Every Doctor seems to have their own iconic ‘Doctor moment’. Usually it’s a big triumphant speech, like The Eleventh Doctor’s from The Rings of Akhaten.  Initially, at least, this moment seemed like it might be Twelve’s.

Trapped within an ever-shrinking TARDIS for most of Flatline, The Doctor makes his mark when he does eventually get out. After Clara tricks the monsters into undoing their dimensional damage, the rebel Time Lord seeks revenge. He gave these otherworldly beings a chance to be civil. He thought, maybe, they might have just been trying to communicate. But, this is Doctor Who, so of course they’re actually trying to take over the world. The Doctor proclaims that they are “monsters” and that it is time for him to play his role: “the man that stops the monsters!”

With a powerful zap from the sonic screwdriver (and the naming of the Boneless), Twelve steps out and saves the day. In fact, this is probably the one and only ‘good’ use of a sonic screwdriver cop out. The speech is great, the set piece is great. Unlike the two-dimensional baddies, this is one moment that definitely doesn’t fall flat!

 2. Breaking the Wall (Series 9, Heaven Sent)

If we could put all of Heaven Sent on here, we would. Heck, there’s a reason we ranked it number one on our Top 5 Twelfth Doctor stories list! But if we had to pick just one moment, then it easily has to go to the final montage.

While the preceding moments are stellar, this is the one where Heaven Sent propels into the stratosphere. As The Doctor shockingly realises what “BIRD” means, the episode unravels before us. All those little clues that were staring us in the face for 45 minutes suddenly all make sense. It’s a moment of mixed emotions. There’s joy at the revelation and the cleverness behind it. But then, oh then… there’s the sorrow. We know what this means for The Doctor now. And we have to sit and watch him suffer.

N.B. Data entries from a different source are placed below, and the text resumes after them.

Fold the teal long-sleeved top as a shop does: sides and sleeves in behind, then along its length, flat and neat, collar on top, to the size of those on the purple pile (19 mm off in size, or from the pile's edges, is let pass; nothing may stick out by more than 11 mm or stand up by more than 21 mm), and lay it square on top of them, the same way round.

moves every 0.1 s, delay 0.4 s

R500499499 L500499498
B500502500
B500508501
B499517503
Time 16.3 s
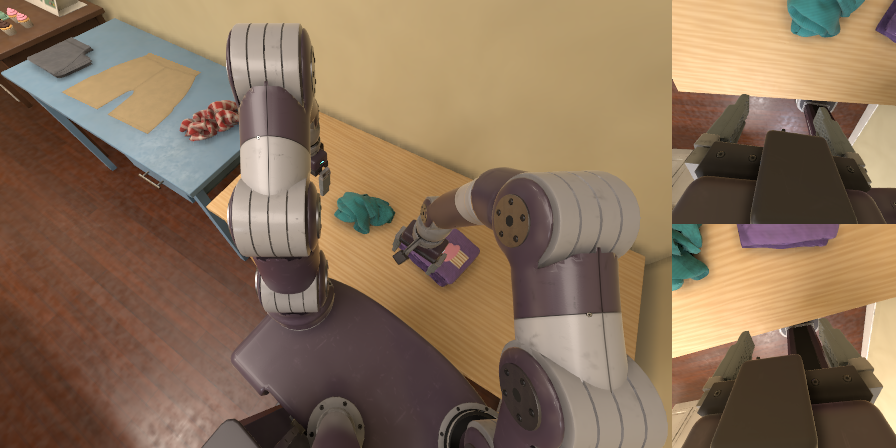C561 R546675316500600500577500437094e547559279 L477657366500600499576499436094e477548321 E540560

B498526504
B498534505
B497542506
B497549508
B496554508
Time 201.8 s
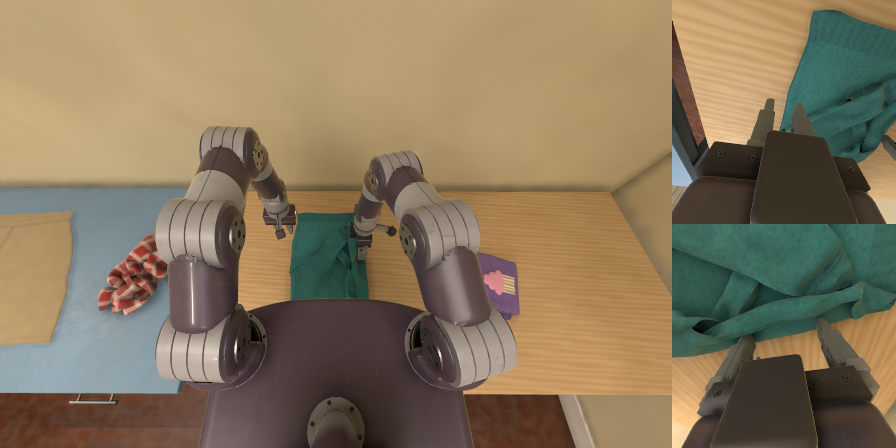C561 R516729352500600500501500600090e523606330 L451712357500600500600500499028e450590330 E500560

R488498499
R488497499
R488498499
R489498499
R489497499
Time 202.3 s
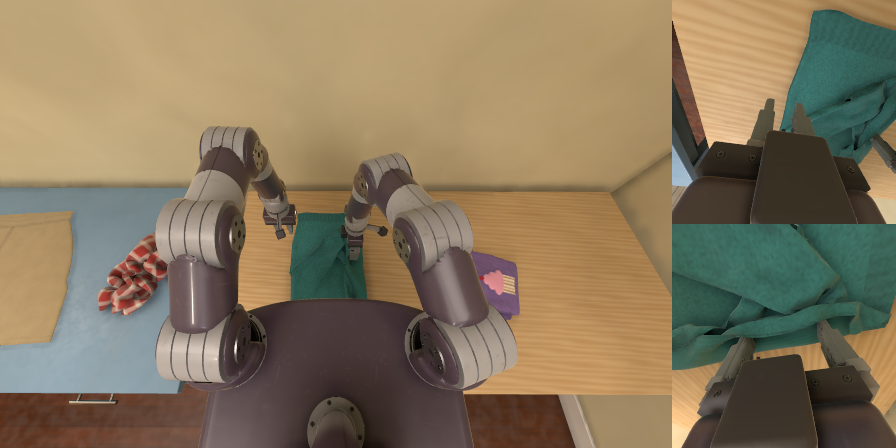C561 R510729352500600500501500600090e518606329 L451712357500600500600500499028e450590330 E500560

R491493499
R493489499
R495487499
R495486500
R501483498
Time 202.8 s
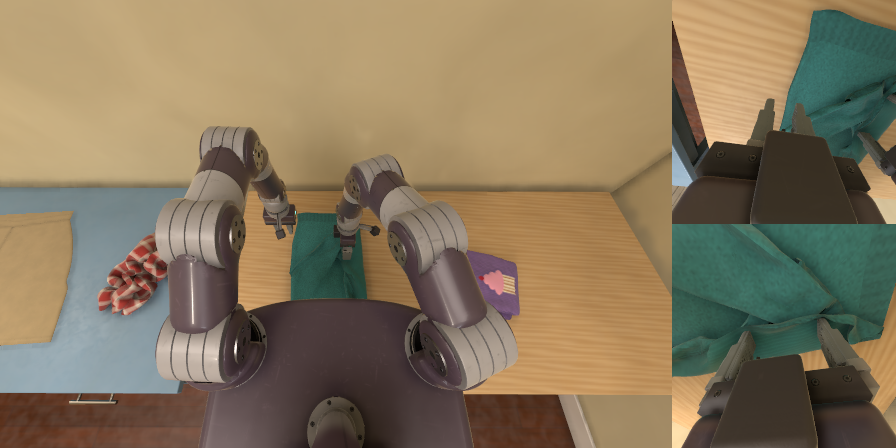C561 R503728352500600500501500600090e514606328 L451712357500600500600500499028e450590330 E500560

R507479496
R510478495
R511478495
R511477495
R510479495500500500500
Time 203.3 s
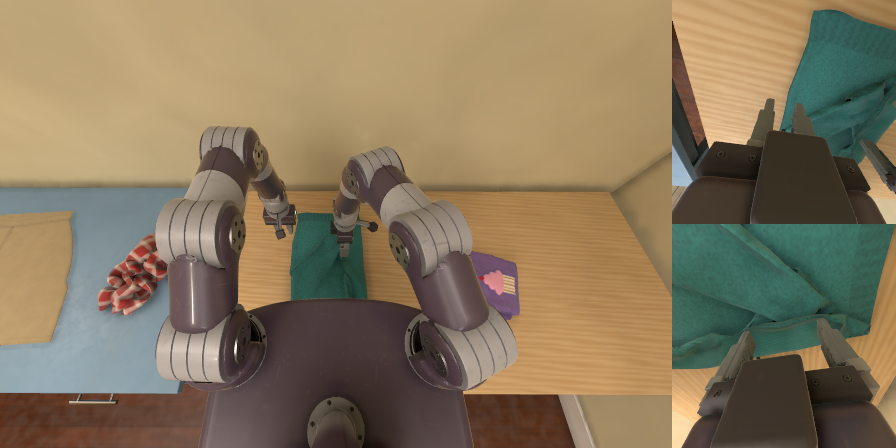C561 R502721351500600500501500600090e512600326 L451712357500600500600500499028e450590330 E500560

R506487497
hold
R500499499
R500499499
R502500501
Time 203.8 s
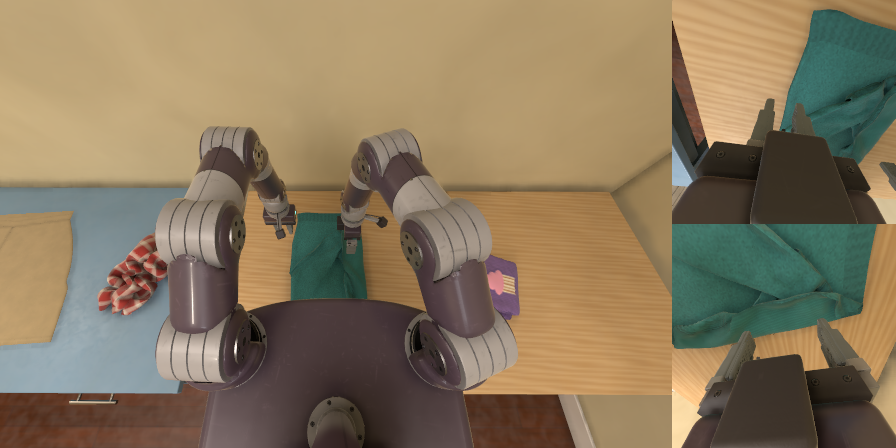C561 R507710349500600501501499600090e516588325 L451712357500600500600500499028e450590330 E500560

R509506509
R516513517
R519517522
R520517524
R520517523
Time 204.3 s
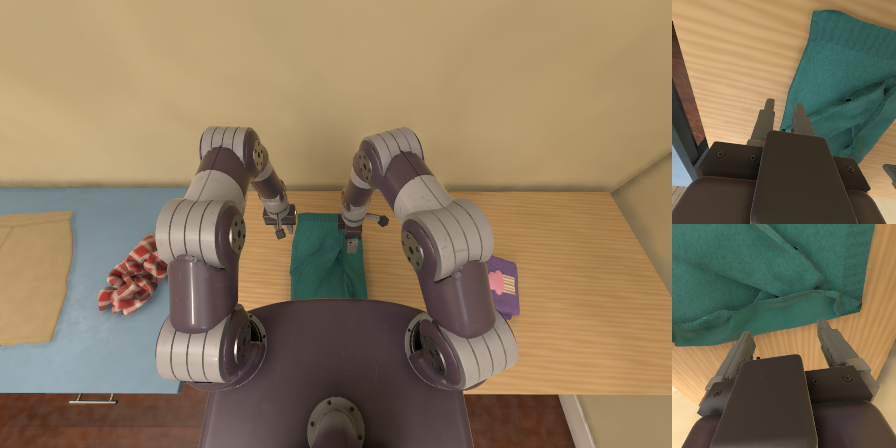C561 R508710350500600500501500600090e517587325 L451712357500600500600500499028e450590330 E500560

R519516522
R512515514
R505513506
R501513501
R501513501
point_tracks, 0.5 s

The montage is essentially just a re-edit of clips we’ve already seen, stuck on a loop for a few minutes. But how effective it is! Millennia pass by in seconds as the weight of The Doctor’s tragedy sinks in. Thankfully, there’s a happy ending. After four and a half billion years(!), The Doctor smashes through and escapes. Doctor Who doesn’t get much more powerful and euphoric than this.

1. The Anti-War Speech (Series 9, The Zygon Inversion)

Ousting the Flatline speech as Capaldi’s definitive ‘Doctor moment’ is our number one pick. Series 9’s The Zygon Invasion/The Zygon Inversion is a poignant, political story already. But this climactic scene turned it into a social media phenomenon. It not only ties together the story beautifully, it’s also extremely relevant.

It’s surely no coincidence that the best Twelfth Doctor moments see him acting solo. It’s minimalist: just two coloured boxes, one table, and the Black Archive as a back drop. But that’s all he needs to completely own the floor. Jenna Coleman and Jemma Redgrave may be on hand, but this is all about Peter Capaldi. Switching from comedy accents to bellowing roars, this is writing and acting combined to pack a punch.

Recounting the horrors of terrorism and war, The Doctor commands the screen for nearly 10 minutes. Like Heaven Sent, this is a concept that just shouldn’t work. But it does, and it’s as fine a moment as Doctor Who has ever produced. And, more importantly, it’s distinctly Capaldi. You simply can’t imagine any other Doctor delivering it with the same amount of raw emotion.

Whatever 2017 holds in store for us, and no matter how good or bad Series 10 is, The Twelfth Doctor’s era will forever be remembered for moments like these. Thanks for the memories!